Il parlamento ha votato una legge che svuota di significato il biotestamento.
Che la votazione avesse carattere strumentale lo si sospetta legittimamente e, tuttavia, è l’atteggiamento dei Vaticano, nei confronti dei quale è stato compiuto un atto di compiacenza, che desta la più grande preoccupazione. Per tre ragioni di eguale gravità. L’evidente intenzione di imporre a tutti la condizione di limitazione della libertà che caratterizza l’atto di fede, peraltro interpretato in modo molto restrittivo; la pesante intromissione nel rapporto del soggetto con il proprio corpo; l’altrettanto pesante intromissione nell’elaborazione del proprio lutto da parte dei cittadini.
Per cominciare, il corpo non è il ricettacolo insignificante dell’anima che dobbiamo (noi o altri al posto nostro) tenere artificialmente in vita ad ogni costo il più a lungo possibile. II corpo è indissociabile dalla nostra psiche (i nostri desideri, le nostre rappresentazioni della realtà, le nostre emozioni). Desideriamo con il nostro corpo, amiamo odiamo, pensiamo e ci esprimiamo con esso. Se è gravemente e irrimediabilmente danneggiato, si altera in modo rilevante anche il nostro rapporto con noi stessi e la realtà e in condizioni estreme la sofferenza psichica e il venir meno del senso della nostra esistenza possono diventare insostenibili. Essere costretti per legge a vivere in condizioni di non vita, costretti a vivere oggettivamente al posto di viver soggettivamente, è un arbitrio che viola il diritto alla gestione soggettiva della propria esistenza e di conseguenza ignora l’etica. Ma i cittadini visti nell’ottica del Vaticano (un potere, di fatto, politico non regolamentato dai principi politici costituzionali validi per tutti) risultano privi della libertà non solo d gestire la loro invalidità in modo personale ma anche di elaborare il senso di perdita, quando un loro caro si ammala al punto di vivere in stato vegetativo e la sua presenza diventa l’assenza più drammatica e intollerabile.
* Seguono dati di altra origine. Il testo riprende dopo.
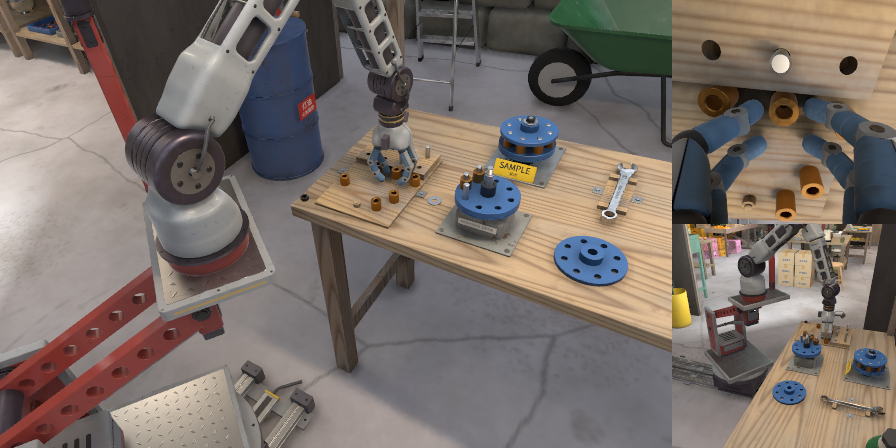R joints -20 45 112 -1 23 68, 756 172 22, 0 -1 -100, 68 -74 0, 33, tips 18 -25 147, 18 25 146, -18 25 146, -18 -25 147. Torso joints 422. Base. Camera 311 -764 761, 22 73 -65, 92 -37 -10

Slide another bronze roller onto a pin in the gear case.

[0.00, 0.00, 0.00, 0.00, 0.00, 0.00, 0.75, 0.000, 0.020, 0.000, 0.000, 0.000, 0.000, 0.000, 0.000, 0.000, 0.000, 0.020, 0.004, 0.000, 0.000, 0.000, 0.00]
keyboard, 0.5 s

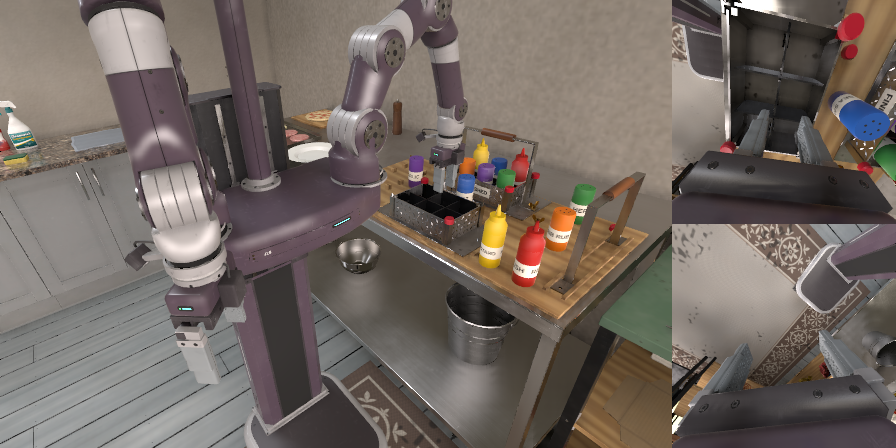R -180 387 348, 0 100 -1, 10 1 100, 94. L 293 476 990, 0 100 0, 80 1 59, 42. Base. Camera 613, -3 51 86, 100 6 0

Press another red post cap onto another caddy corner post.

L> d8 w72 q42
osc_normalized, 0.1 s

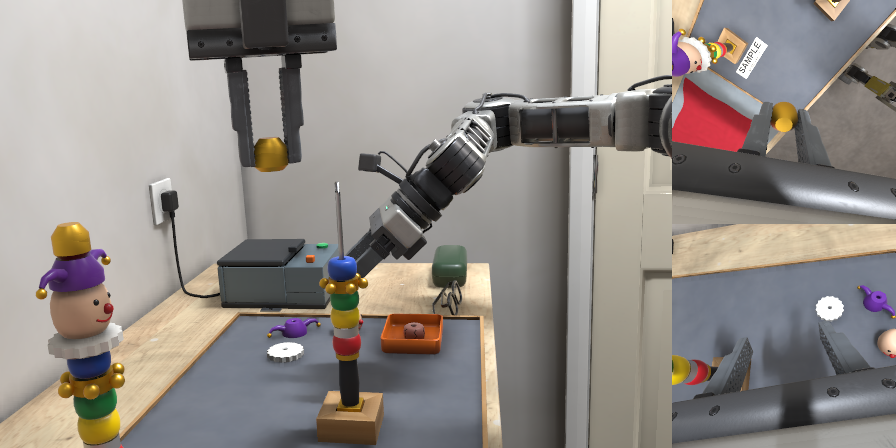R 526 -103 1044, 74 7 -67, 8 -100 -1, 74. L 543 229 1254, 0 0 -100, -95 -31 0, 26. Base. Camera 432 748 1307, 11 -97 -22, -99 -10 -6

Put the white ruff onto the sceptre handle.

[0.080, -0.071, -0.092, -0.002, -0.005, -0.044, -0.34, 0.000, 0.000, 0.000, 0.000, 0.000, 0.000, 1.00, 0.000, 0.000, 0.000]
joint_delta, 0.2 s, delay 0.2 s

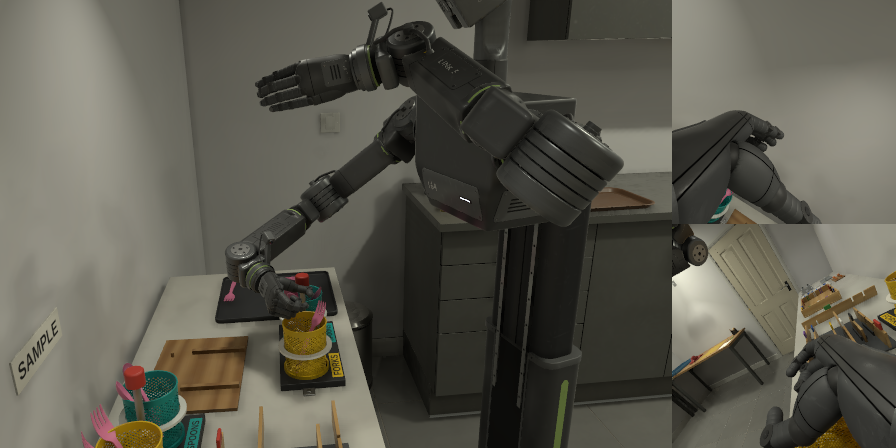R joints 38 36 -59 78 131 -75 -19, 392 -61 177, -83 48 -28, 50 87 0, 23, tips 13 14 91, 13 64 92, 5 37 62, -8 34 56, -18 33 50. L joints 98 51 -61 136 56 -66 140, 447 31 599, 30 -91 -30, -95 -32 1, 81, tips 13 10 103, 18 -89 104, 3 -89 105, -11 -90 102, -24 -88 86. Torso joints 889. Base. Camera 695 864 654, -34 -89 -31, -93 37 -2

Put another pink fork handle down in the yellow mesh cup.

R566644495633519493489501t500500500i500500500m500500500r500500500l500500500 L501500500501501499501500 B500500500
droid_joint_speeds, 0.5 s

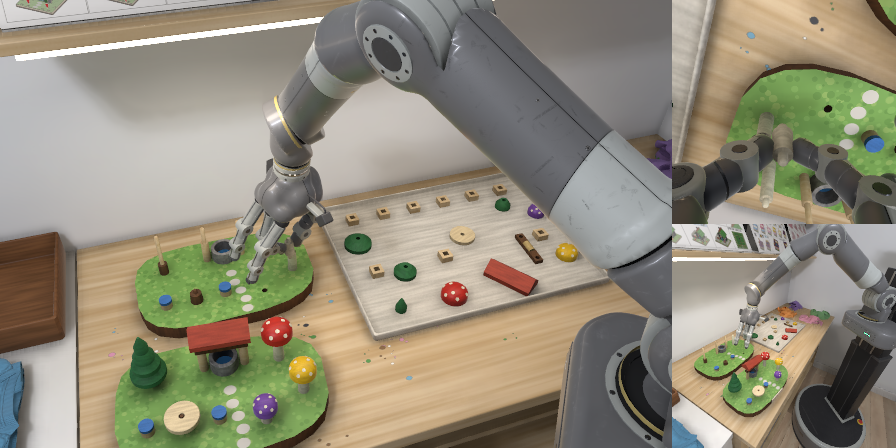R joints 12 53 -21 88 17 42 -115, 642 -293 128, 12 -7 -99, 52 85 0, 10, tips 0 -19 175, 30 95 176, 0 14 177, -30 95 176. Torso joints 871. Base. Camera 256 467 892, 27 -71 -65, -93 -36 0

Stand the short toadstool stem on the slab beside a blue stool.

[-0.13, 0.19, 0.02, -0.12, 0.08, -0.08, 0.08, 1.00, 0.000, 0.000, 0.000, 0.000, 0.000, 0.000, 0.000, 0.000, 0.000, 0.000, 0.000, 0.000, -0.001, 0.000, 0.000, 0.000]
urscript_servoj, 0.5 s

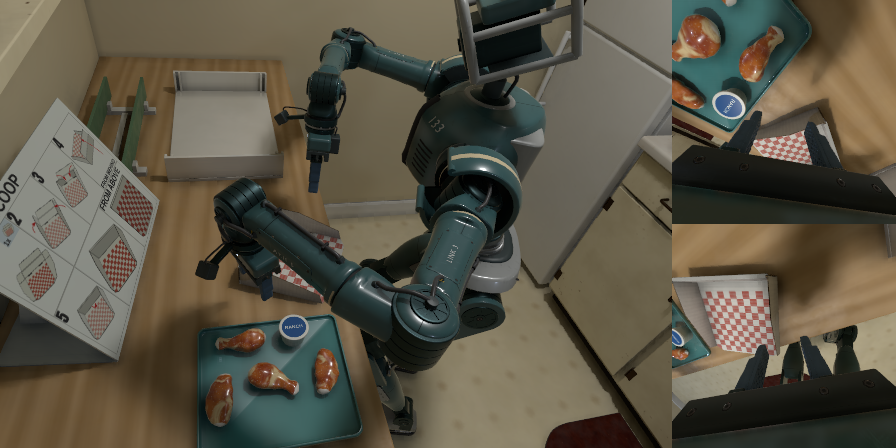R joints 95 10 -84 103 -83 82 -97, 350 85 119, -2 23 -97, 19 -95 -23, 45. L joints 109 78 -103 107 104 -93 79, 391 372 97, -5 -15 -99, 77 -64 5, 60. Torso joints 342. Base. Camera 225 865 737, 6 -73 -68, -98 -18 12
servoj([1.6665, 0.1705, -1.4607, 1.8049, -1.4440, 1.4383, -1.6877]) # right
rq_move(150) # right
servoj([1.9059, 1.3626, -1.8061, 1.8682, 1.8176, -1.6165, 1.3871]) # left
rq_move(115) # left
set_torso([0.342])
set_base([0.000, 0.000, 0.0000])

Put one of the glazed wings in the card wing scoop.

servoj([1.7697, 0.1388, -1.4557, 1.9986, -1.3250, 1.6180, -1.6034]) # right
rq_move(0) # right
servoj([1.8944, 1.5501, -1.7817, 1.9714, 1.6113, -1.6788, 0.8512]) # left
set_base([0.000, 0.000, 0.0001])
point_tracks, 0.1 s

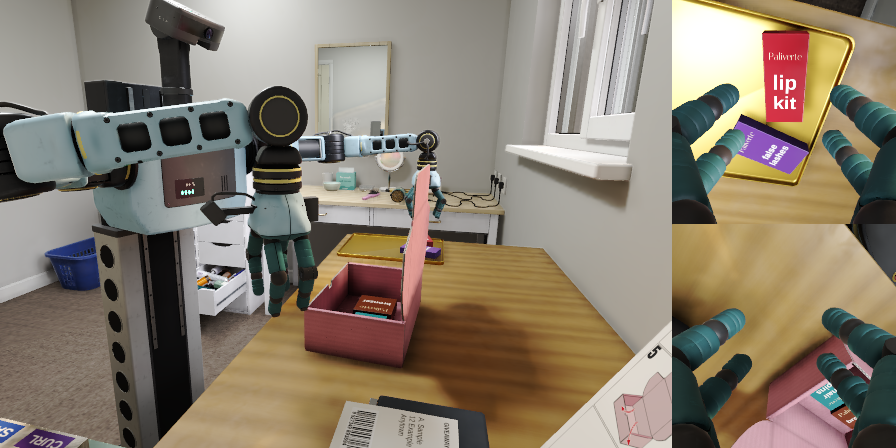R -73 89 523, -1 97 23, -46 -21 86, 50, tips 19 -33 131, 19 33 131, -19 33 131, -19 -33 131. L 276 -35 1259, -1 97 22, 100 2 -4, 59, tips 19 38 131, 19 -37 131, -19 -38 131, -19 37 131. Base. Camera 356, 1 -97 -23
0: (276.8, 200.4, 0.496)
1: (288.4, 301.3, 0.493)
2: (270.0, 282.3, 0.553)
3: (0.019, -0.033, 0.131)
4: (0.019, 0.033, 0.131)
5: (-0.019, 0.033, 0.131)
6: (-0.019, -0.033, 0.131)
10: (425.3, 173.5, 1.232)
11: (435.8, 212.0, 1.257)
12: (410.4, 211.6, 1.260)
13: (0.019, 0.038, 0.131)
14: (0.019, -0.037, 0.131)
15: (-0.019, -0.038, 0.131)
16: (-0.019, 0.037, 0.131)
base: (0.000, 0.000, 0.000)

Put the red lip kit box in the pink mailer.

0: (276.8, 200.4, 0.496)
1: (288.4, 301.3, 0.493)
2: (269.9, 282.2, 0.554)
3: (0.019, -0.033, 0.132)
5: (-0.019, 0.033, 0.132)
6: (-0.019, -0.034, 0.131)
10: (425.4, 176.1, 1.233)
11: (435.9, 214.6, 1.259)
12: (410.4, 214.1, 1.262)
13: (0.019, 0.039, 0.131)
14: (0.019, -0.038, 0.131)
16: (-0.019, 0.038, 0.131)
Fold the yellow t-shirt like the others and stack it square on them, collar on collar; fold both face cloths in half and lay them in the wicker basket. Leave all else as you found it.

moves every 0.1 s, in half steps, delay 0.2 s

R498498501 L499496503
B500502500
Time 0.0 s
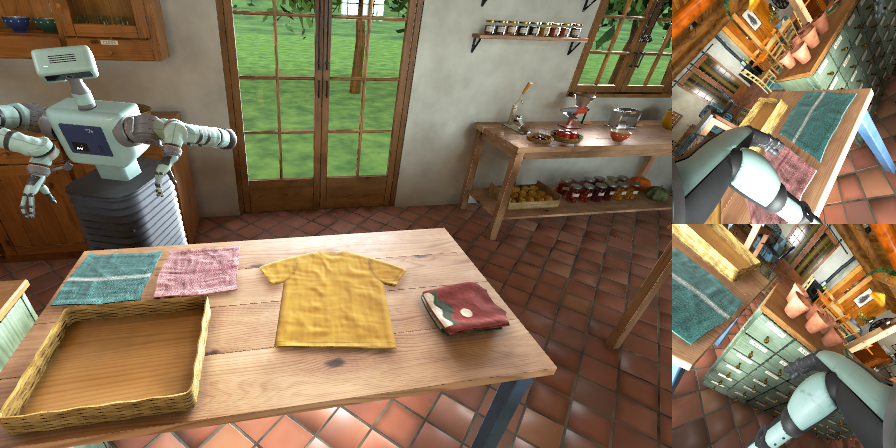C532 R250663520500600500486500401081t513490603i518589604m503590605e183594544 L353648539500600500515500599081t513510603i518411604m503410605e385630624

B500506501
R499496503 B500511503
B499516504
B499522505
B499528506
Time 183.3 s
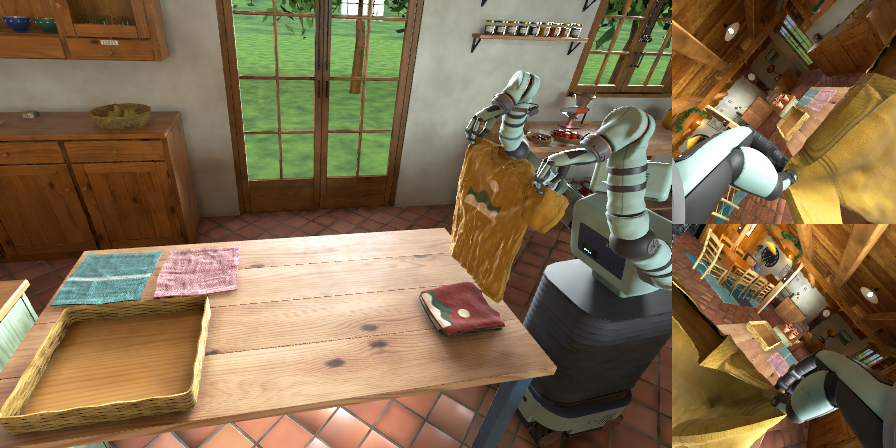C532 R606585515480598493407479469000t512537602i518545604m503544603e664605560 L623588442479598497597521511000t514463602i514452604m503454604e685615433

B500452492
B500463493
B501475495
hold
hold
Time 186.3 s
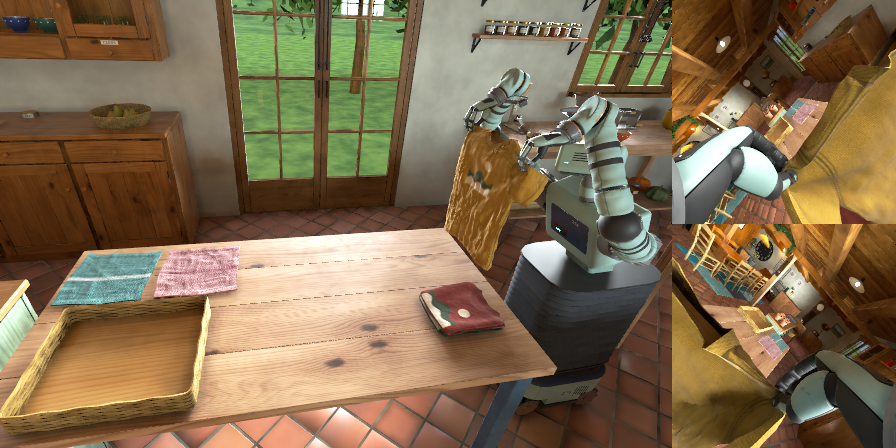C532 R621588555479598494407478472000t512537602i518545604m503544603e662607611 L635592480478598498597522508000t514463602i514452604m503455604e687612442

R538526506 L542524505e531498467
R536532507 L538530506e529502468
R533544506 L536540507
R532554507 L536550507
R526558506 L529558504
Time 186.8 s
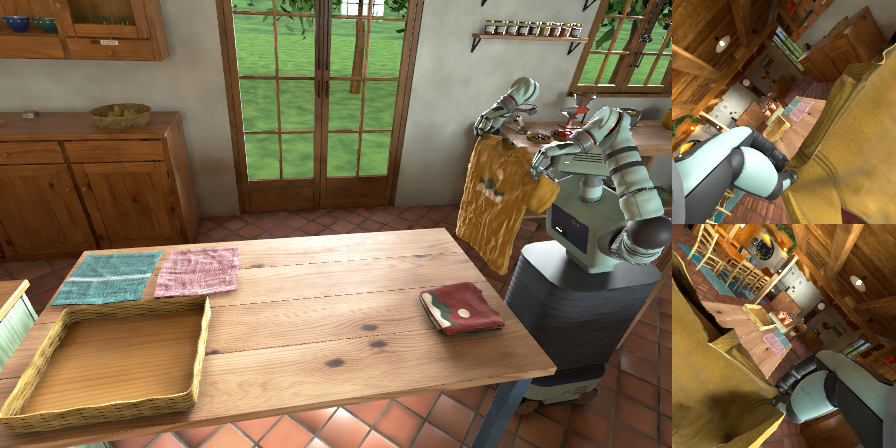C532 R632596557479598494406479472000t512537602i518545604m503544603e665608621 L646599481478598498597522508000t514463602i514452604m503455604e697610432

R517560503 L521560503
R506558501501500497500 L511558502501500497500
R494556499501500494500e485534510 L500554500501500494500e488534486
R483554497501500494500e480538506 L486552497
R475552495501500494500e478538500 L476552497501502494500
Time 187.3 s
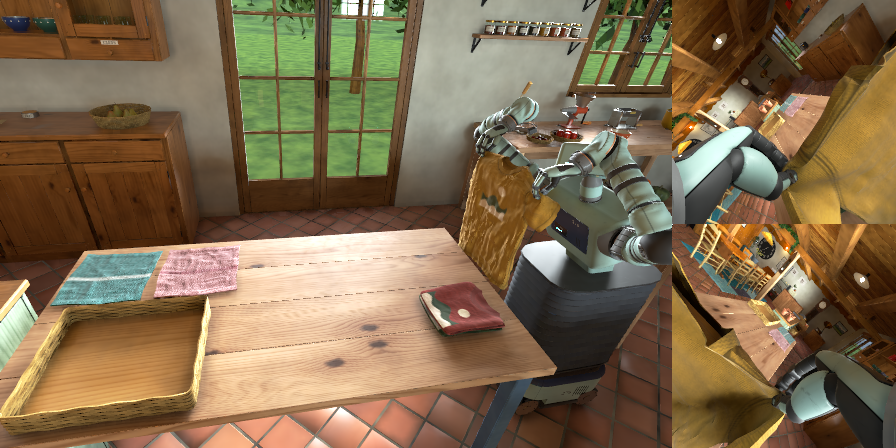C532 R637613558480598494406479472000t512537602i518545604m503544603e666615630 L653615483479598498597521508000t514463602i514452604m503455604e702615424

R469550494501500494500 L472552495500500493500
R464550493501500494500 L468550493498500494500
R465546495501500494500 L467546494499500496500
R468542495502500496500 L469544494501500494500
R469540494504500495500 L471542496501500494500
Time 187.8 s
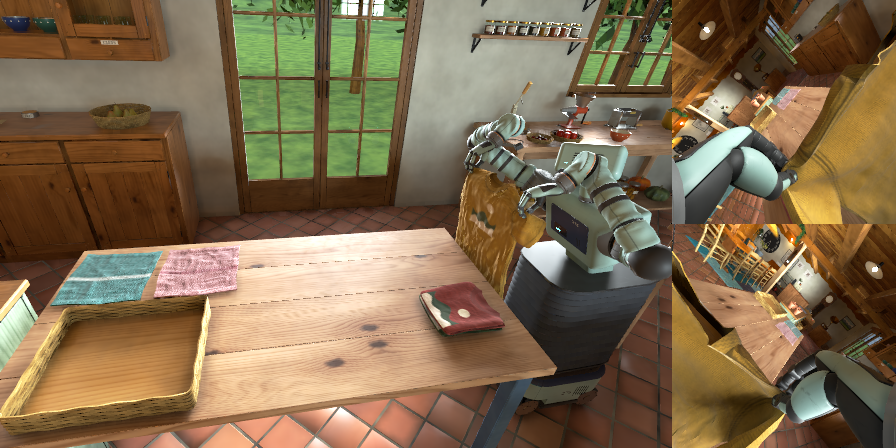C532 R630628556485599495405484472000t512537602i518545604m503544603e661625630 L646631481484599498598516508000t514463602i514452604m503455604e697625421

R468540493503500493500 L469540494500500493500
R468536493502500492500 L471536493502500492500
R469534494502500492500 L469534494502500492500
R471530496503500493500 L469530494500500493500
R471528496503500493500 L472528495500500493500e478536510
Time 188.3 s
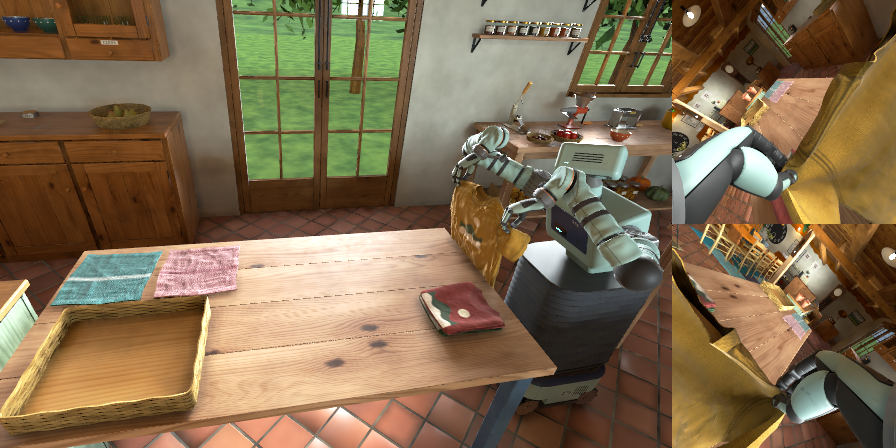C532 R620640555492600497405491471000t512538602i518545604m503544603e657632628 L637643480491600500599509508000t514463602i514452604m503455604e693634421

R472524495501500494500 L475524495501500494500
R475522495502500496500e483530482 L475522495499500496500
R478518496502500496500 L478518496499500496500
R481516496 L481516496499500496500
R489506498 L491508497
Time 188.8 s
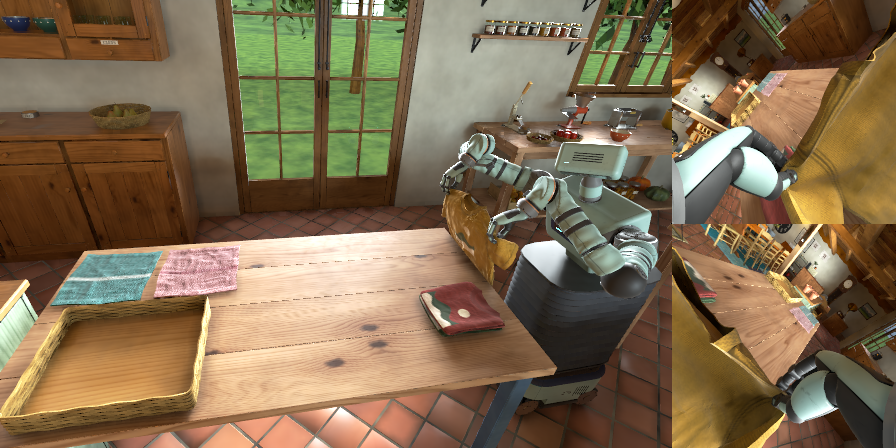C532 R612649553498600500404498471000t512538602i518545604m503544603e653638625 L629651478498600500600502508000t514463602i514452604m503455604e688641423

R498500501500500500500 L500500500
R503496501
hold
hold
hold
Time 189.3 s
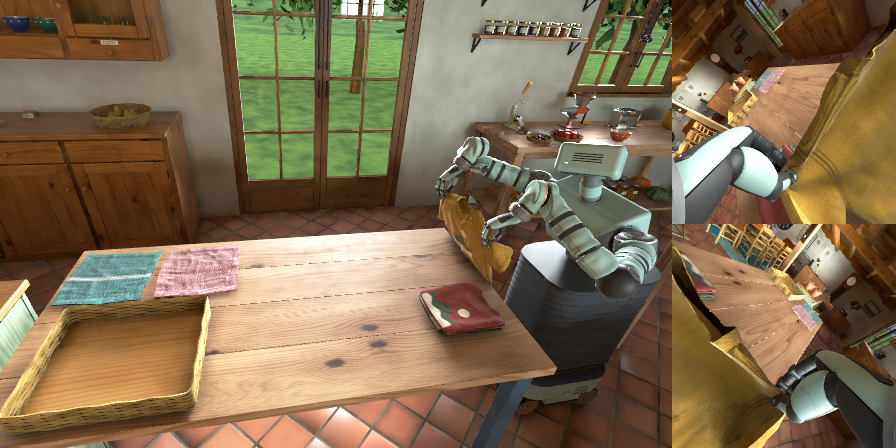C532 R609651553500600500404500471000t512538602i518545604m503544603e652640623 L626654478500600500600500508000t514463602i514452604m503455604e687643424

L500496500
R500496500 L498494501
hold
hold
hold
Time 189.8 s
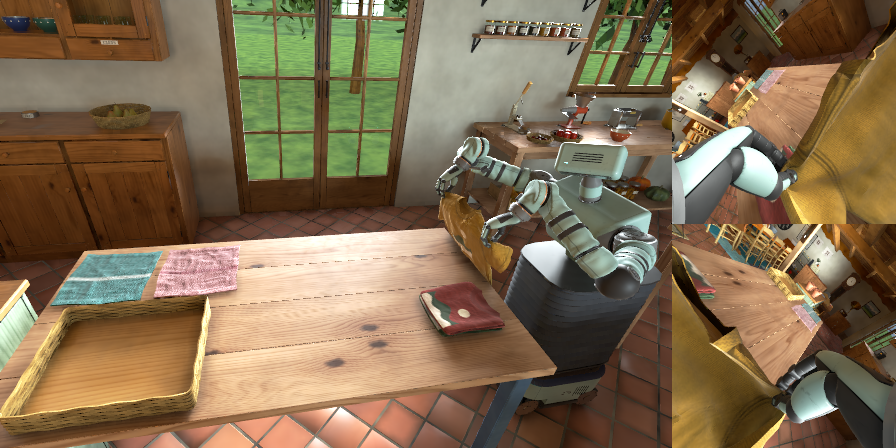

La cosa più sconcertante nel caso di Eluana Englaro è stata la pretesa di costringere i suoi genitori a vivere in presenza di una figlia assente per sempre, nei perenne effetto perturbante di lei diventata un "morto vivente". Portare a termine un’esperienza di lutto, richiede una linea di separazione tra presenza e assenza, tra vita e morte, senza la quale il graduale sofferto distacco dalla persona perduta diventa impossibile. Inoltre, l’altrettanto graduale interiorizzazione del morto come oggetto che vive nel nostro mondo interno, e di conseguenza può essere ritrovato in altre persone nel mondo esterno, subisce un impedimento se lo spazio onirico, lo spazio percettivo interiore in cui lo facciamo rivivere, è invaso dalla percezione esteriore di un corpo artificialmente vivo, quasi allucinatorio.
L’accanimento terapeutico (che contiene sempre un elemento di necrofilia) sospende il processo del lutto. Come nessuno ci può impedire di sospendere il lutto, nessuno ci può costringere a sospenderlo. La fede, di qualsiasi natura sia il suo oggetto, ha le sue radici nel senso di mancanza di compiutezza che accompagna l’essere umano fin dalla sua nascita. Se si stacca dal senso di fiducia che nasce dall’apertura nei confronti di altri, diversi modi di vivere (che trasforma il senso di mancanza in relazione creativa con il mondo in cui viviamo) diventa arroganza, sopraffazione inaccettabile.